Some argue that civil society is in decline and that civil society must be strong for democracy to prevail, the economy to grow, and social problems to be resolved in a post-industrial global society (Hall et al.: 1999). Civil society is ‘a sphere of interaction between the economy and state, composed above all of the intimate sphere (especially the family), the sphere of associations (especially voluntary organisations), social movements, and forms of public communication’ (Cohen and Arato 1992: ix). Habermas defines civil society as ‘composed of more or less spontaneously emergent associations, organizations and movements that, attuned to how societal problems resonate in the private public sphere, distil and transmit such reactions in amplified form to the public sphere’ (Habermas 1996: 367).

Voluntary organisations in civil society are made up of citizens who seek acceptable interpretations for their social interests and experiences and who want to influence institutionalised opinion and will-formation. These organisations

that intervene in the formation of public opinion, push topics of general interest, and act as advocates for neglected issues and under represented groups; for groups that are difficult to organize or that pursue cultural, religious or humanitarian aims; and for ethical communities, religious denominations, and so on.

(Habermas 1996: 368)

Habermas links the concept of a public sphere with that of civil society in order to provide an account of how control can be exercised over markets and bureaucracies. Civil society operates on the basis that the government is not fully representative of the people. The agenda of civil society is influenced strongly by this analysis of undemocratic or partial democratic achievements and by a certain conception of what democracy might mean. Civil society has the dual function of ensuring that those who exercise power do not abuse it but work to make it more democratic. In a complex modern society the quality of democracy ultimately depends on the existence of the public sphere, on people’s intelligent involvement in politics and on organisations and associations that help form opinion through discourse. A vibrant civil society is essential for democracy. The conviction that free, open, public discussion has a transformative function is central to Habermas’s thinking. The way to reach a true understanding of people’s needs and interests is to engage in a democratic debate in which these needs are shared and in the discourse, clarified and transformed.

Civil society, by being energetic, critical and actively sustaining a public sphere for discourse, can insert moments of democratic accountability into the system world of the state and economy, both of which pose a threat to civil society. The revitalising of civil society and the sustaining of a critical public sphere are tasks for a critical education. Such an education fosters the creation of spaces where citizens can debate publicly in pursuit of consensual agreements.

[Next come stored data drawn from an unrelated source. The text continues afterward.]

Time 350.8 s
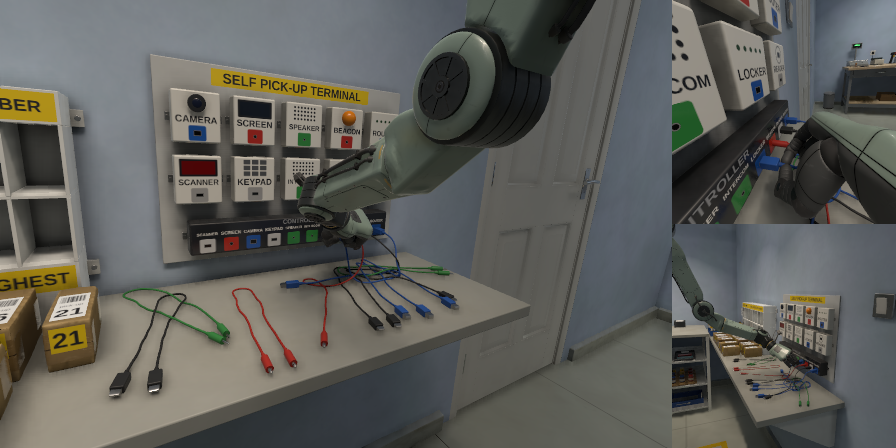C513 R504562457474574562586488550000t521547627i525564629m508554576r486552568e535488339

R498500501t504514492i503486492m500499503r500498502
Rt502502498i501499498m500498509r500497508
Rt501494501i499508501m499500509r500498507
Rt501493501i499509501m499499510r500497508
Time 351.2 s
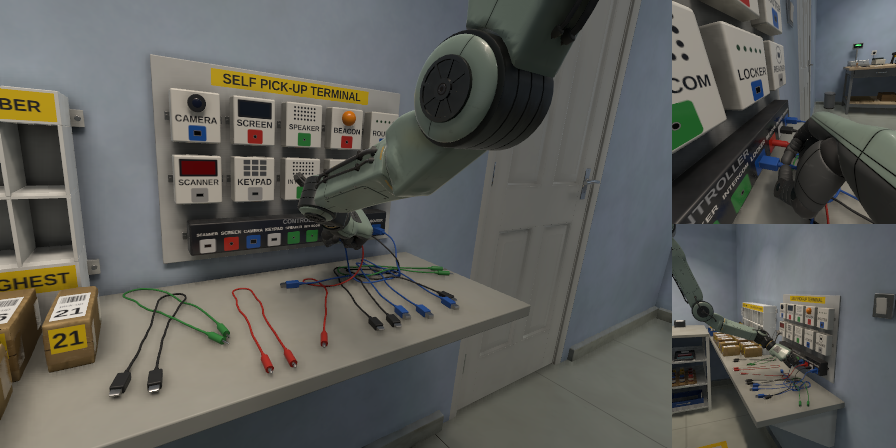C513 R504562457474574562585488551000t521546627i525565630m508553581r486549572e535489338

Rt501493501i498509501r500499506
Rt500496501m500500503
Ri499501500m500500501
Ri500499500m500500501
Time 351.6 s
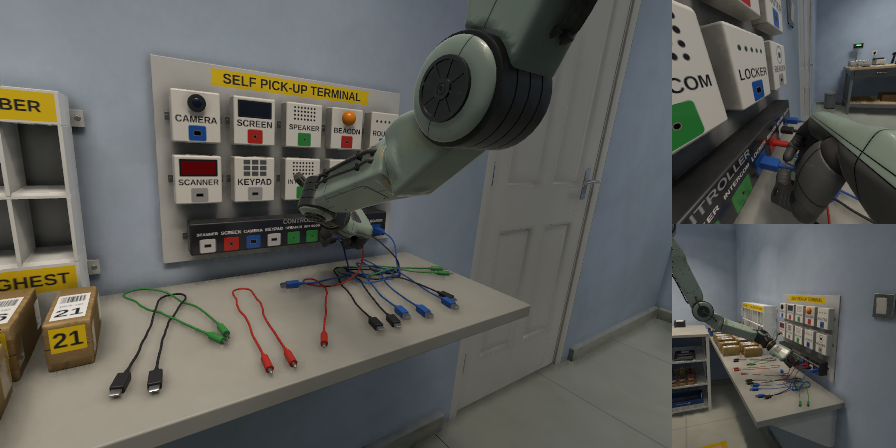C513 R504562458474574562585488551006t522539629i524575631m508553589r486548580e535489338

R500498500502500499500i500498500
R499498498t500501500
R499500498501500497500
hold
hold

However, civil society is often a place in which appalling violence is perpetrated – on women, on children, by men against men and boys against boys; against all by para-military forces (Fleming 2002). The public sphere can be a location for racism, sexism and non-inclusive and unequal practice and ideas. There is also a need to constantly renew civil society. Adult educators have developed the idea that democracy, civil society and the public sphere are core concepts for a critical adult education (Welton 1995a).

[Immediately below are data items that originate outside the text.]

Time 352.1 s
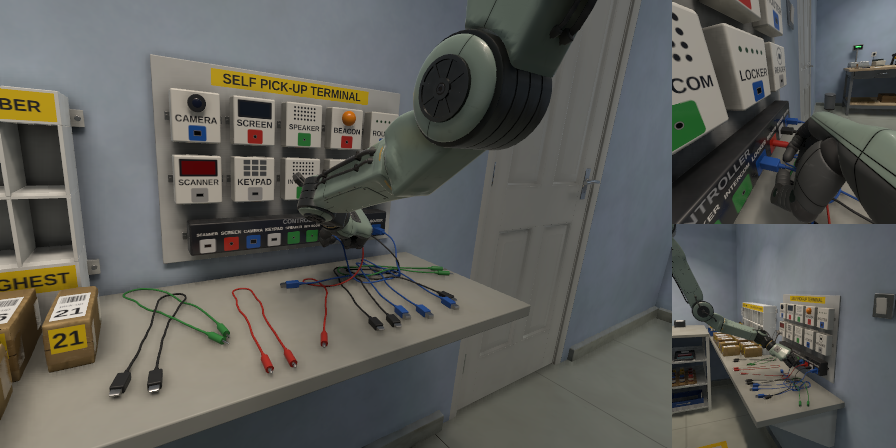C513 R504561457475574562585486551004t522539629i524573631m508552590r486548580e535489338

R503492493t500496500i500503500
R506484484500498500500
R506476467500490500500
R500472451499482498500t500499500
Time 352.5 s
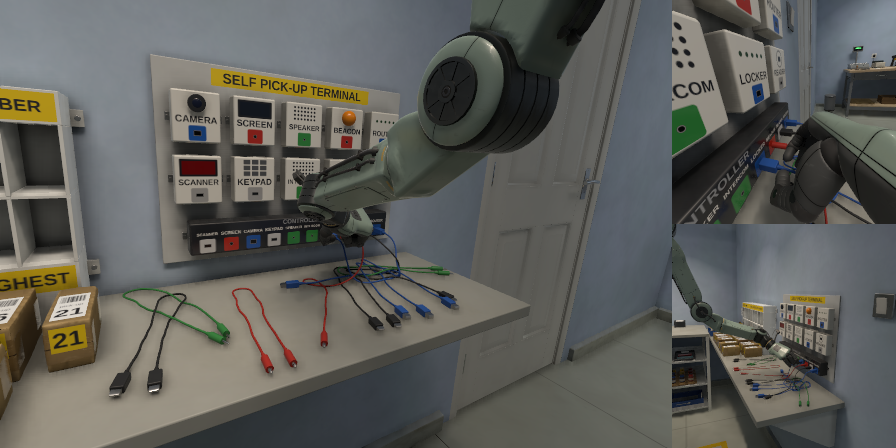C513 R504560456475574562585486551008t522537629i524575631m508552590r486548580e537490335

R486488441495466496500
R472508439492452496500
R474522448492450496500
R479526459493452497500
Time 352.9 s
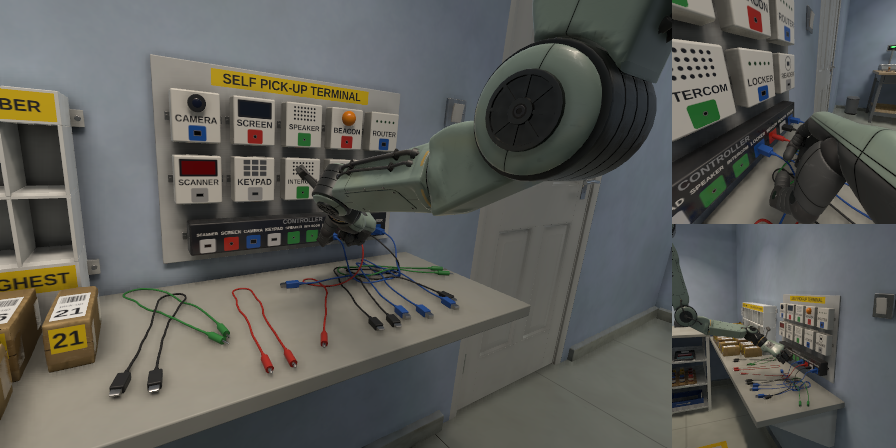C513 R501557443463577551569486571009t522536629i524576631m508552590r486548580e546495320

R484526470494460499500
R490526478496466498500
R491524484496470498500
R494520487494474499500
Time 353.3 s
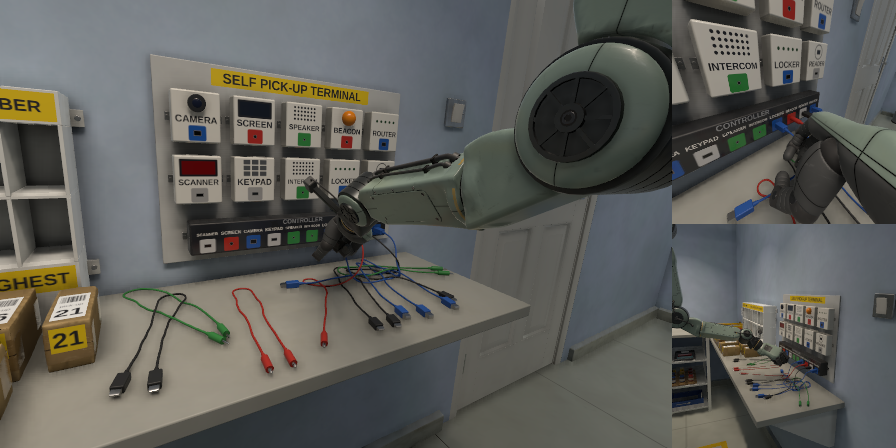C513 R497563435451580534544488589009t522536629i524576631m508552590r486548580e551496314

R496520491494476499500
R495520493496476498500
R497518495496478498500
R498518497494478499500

Habermas, in outlining a diagnosis of our times, suggests that two things have happened. First, the state is in an unhealthy relationship with the economy and second, the functional imperatives of the state and economy have invaded civil society. The economy plays a crucial role in our society, creating wealth and providing jobs. But its agenda and values dominate public discourse. Society is willing to go to great lengths to implement the requirements of the economy. When the state and the economy combine, as they do frequently, they are a formidable coalition ensuring that the interests of the economy are served. The system is not an ally of the life-world. The conceptual tool Habermas uses to shed light on this invasion is to talk of the colonisation of the lifeworld. The public sphere is the primary locus of the struggle to protect the lifeworld.